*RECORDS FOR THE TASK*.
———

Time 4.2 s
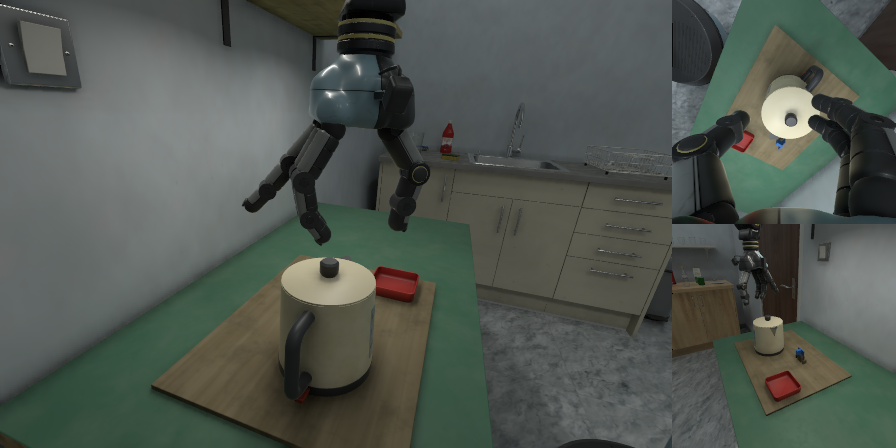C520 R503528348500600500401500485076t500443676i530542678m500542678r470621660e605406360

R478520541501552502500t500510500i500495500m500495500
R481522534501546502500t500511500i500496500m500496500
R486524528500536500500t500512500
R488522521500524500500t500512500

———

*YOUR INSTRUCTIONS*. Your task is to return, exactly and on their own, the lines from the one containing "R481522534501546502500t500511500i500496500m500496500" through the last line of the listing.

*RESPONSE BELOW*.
R481522534501546502500t500511500i500496500m500496500
R486524528500536500500t500512500
R488522521500524500500t500512500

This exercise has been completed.